A Rebase-Centric Model of Collaborative Git Use

If you want to make sense of your git history more easily when you go back, try rebasing as you go. Rebasing while collaborating with others can get hairy quickly. But here’s one way to make it work.

There are many ways to use git. It’s sometimes said that git is not actually a version control system, but rather a content-addressable filesystem, used to track directory trees. So, given that it’s only a version control system inasmuch as you impose a methodology on it, it’s worth it to play with some different methodologies.

One common way to use git is with a lot of merging between branches, but if you don’t like the tangled web of history that creates, I’m going to propose a rebase-centric model. It’s a trade-off: a little harder to make, but a lot easier to understand when you need to come back to it later.

Now that you have enough links to take you away from this post for a day at least, let’s get started.

Git is a DAG-Manipulation Tool

First, let’s unpack what I said above. Be prepared for some graph theory terms. You’ve seen these sorts of charts in every bit of git documentation you look at, right?

      A---B---C topic
     /         \
D---E---F---G---H master

(From https://git-scm.com/docs/git-merge.)

This is a simple directed acyclic graph. Each node (except for D, the root node) has one or more parents. No node is an ancestor of itself. But in git, these nodes aren’t just abstractions: they carry data. Specifically, they carry change sets and commit messages.

Because there are changesets in the nodes, that implies that a traversal from the root node to any other node will result in a description of a certain end-state for the files in the repository, and that a traversal to the terminal node marked with a particular branch will result in a description of the files in the latest state of that branch. If the nodes were re-arranged, that could change the resulting state, depending on the particular changesets involved.

When you rebase, you “rewrite history” and transform, for example, this DAG:

      A---B---C topic
     /
D---E---F---G master

Into this DAG:

              A'--B'--C' topic
             /
D---E---F---G master

(Examples from https://git-scm.com/docs/git-rebase.)

The commits in the topic branch are labeled with prime signs after the rebase to denote that they are, in a sense, the “same” commits, but because they have a different ancestry, describe a different set of states – specifically, states that incorporate commits F and G. If there are conflicts between the rebased commits and their new ancestry, git will prompt you to resolve those before continuing the rebase.

All of this, so far, is just to explain rebasing so you can feel really comfortable with it. Rewriting your own history is fine and safe. But what we really care about is rewriting history that other people can access.

Remotes, Upstreams, and Feature Branches

Pretty much everything written about git warns you not to rebase any commits that are shared with other people or systems. It is presented as a cardinal sin and something that will get you shunned by all serious git users.
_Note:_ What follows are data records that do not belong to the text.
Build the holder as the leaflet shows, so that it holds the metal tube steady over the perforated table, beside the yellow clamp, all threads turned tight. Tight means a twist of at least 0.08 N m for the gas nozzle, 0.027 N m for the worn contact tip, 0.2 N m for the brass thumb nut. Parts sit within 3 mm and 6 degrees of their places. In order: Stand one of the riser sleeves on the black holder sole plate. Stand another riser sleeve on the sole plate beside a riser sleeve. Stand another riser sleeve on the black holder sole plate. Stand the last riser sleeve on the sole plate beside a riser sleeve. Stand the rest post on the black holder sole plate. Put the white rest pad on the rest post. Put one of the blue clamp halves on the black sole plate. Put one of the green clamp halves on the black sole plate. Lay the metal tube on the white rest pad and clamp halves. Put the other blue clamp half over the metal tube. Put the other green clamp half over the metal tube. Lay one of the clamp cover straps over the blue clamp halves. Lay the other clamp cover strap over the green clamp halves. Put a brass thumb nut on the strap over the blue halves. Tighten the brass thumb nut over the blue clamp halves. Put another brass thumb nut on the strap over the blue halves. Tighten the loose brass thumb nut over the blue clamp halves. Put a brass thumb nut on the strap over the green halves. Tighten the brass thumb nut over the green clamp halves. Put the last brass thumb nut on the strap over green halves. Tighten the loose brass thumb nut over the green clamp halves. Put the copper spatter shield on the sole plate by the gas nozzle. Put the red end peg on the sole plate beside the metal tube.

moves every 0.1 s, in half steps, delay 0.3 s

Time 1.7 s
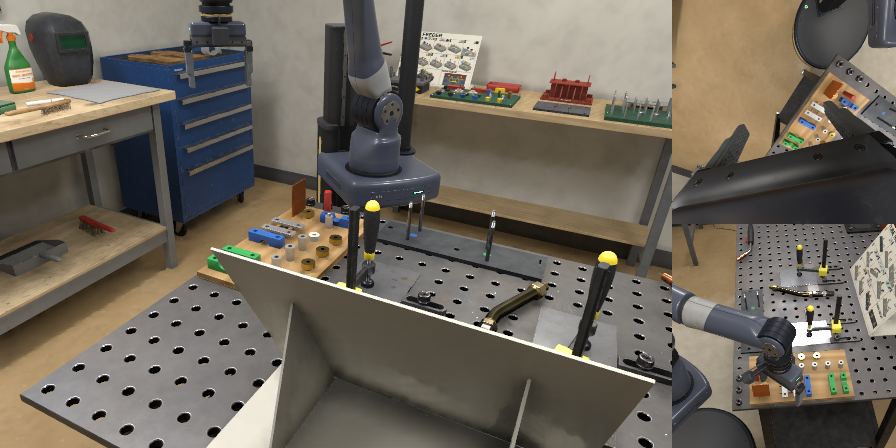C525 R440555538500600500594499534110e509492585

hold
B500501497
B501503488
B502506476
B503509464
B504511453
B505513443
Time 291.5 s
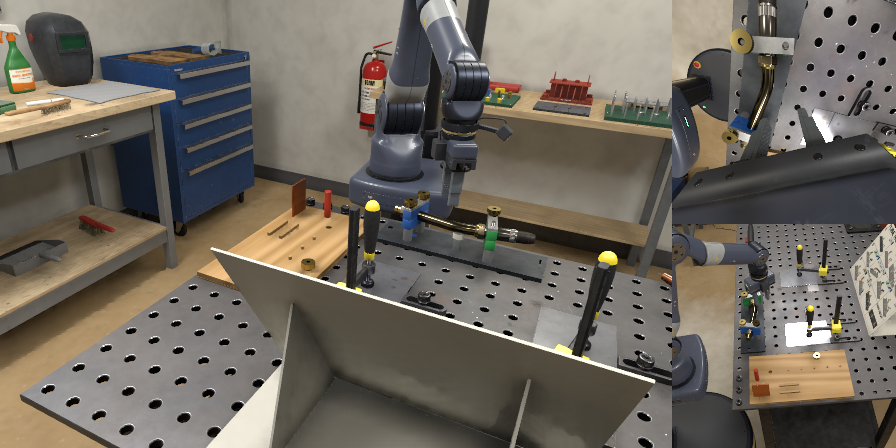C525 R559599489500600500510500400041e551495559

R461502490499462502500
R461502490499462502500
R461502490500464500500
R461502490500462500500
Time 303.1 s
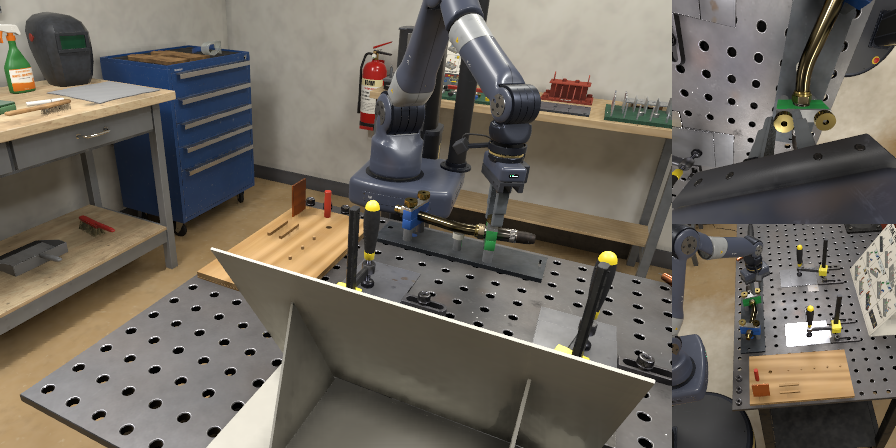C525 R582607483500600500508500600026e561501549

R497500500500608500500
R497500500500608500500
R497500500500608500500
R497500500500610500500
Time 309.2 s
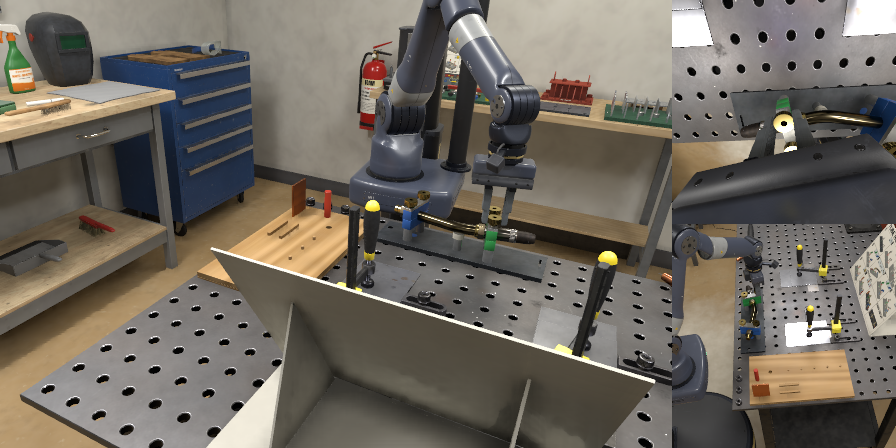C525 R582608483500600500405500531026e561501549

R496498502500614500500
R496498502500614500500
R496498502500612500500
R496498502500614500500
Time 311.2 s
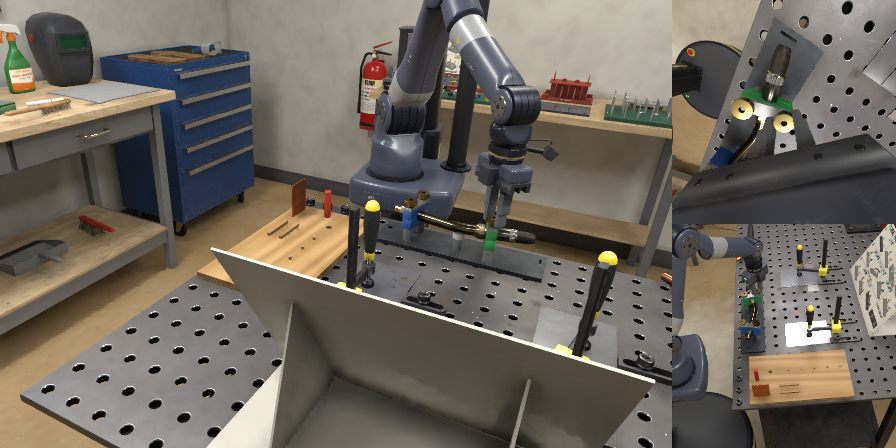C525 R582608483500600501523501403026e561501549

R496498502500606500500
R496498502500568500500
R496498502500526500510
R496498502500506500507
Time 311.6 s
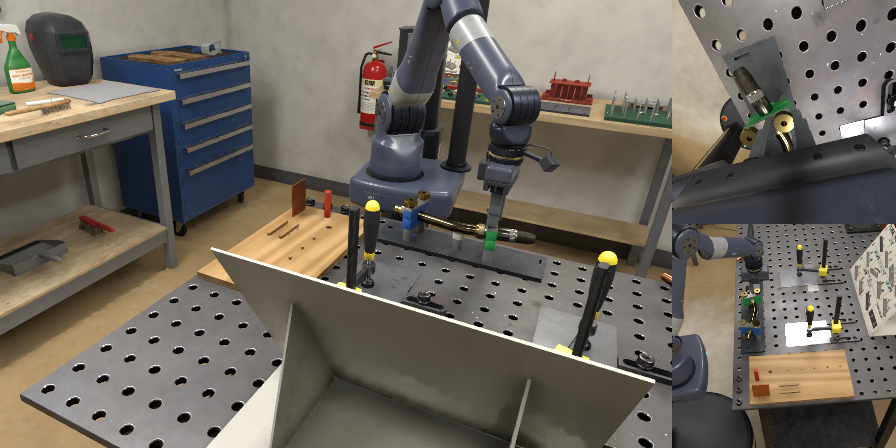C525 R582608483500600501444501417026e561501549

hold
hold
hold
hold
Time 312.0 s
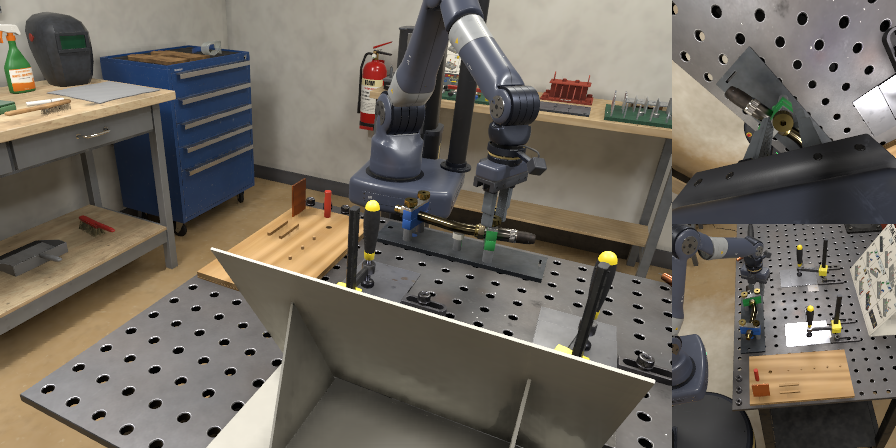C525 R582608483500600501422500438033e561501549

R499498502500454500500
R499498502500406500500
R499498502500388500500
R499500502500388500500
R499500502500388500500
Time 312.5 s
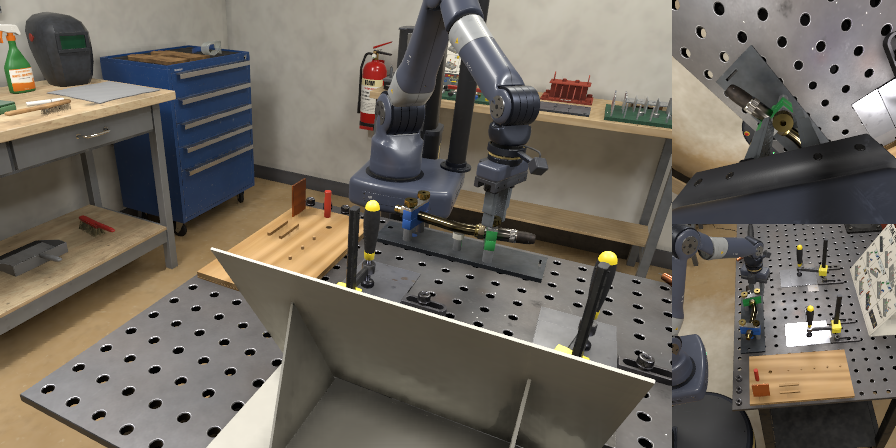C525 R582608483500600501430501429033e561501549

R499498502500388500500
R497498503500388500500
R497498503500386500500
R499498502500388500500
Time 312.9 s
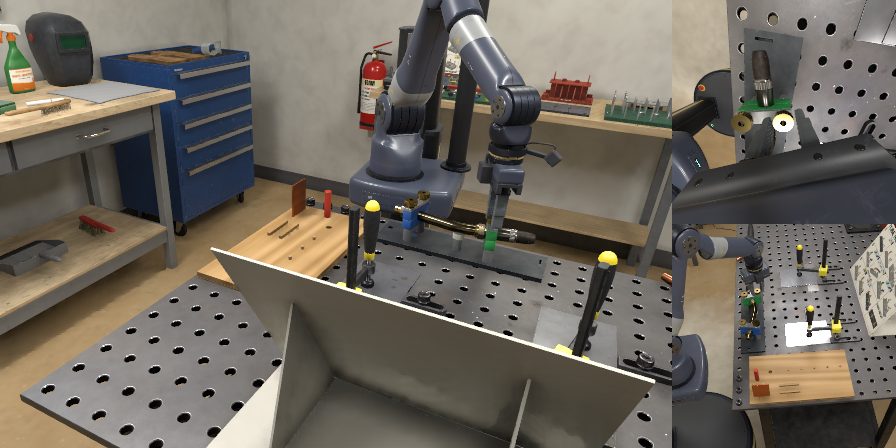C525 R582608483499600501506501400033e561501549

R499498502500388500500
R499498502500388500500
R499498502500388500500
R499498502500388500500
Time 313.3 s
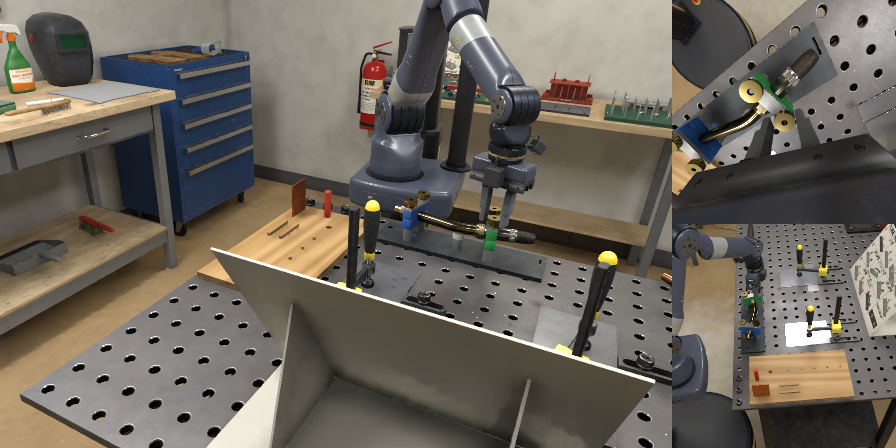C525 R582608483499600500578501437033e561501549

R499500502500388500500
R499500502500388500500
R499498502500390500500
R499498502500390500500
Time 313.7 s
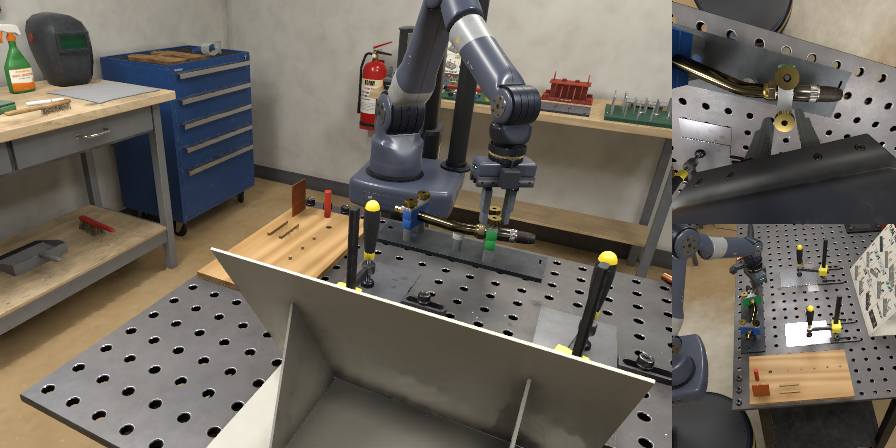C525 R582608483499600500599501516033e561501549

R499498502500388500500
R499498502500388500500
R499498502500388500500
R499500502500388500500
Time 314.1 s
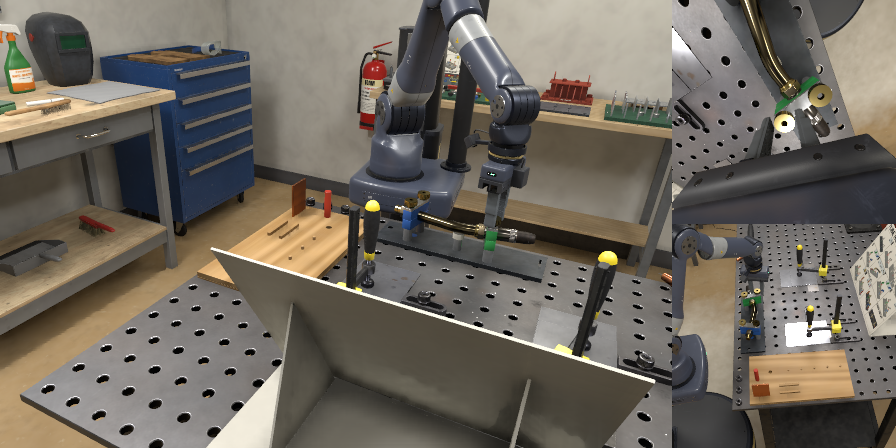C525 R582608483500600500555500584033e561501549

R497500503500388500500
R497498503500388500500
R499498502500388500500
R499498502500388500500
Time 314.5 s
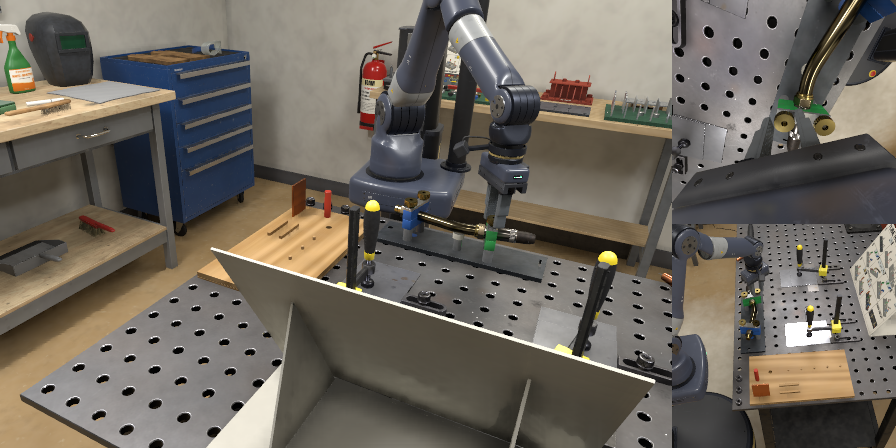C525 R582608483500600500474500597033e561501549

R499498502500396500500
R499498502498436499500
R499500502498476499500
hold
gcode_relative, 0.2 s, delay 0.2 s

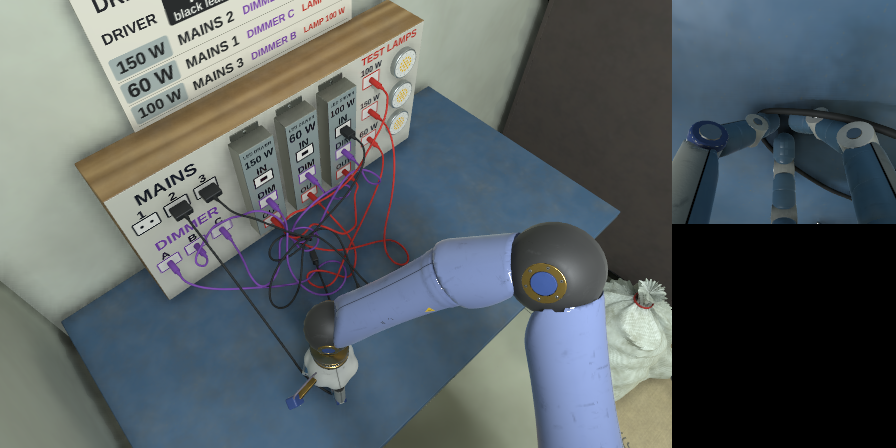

So, let’s talk about how to do it!

The fundamental reason you’re enjoined against doing it is that it generates more work for everyone else to get their local repositories into a good state again. That is not something I mean in any way to contradict. If you are going to be pushing rewritten history to a shared remote, you must have everyone on-board and with a common understanding of the process you’re using and how to keep their local histories in order.

I find that the best way to avoid nasty situations with rewritten history consists of two principles:

  1. Maintain sole ownership of branches: only one person writes to a given branch, and if you need to collaborate, pull requests into the other person’s branch are the way to go.
  2. Maintain a strong distinction between read-only upstream branches and writable feature branches.

These principles won’t work for every team and every situation, so you have to decide if this approach is right for you.

Let’s see what this looks like in practice.

Let’s say Bao and Robin are collaborating on a project, through GitHub. There are many ways to manage the remotes, but we’ll take a simple approach right now: they each have a copy of the repo on their own computers, and they are sharing one repo on GitHub. When Bao runs git remote -v, they get:

origin git@github.com:example/project.git (fetch)
origin git@github.com:example/project.git (push)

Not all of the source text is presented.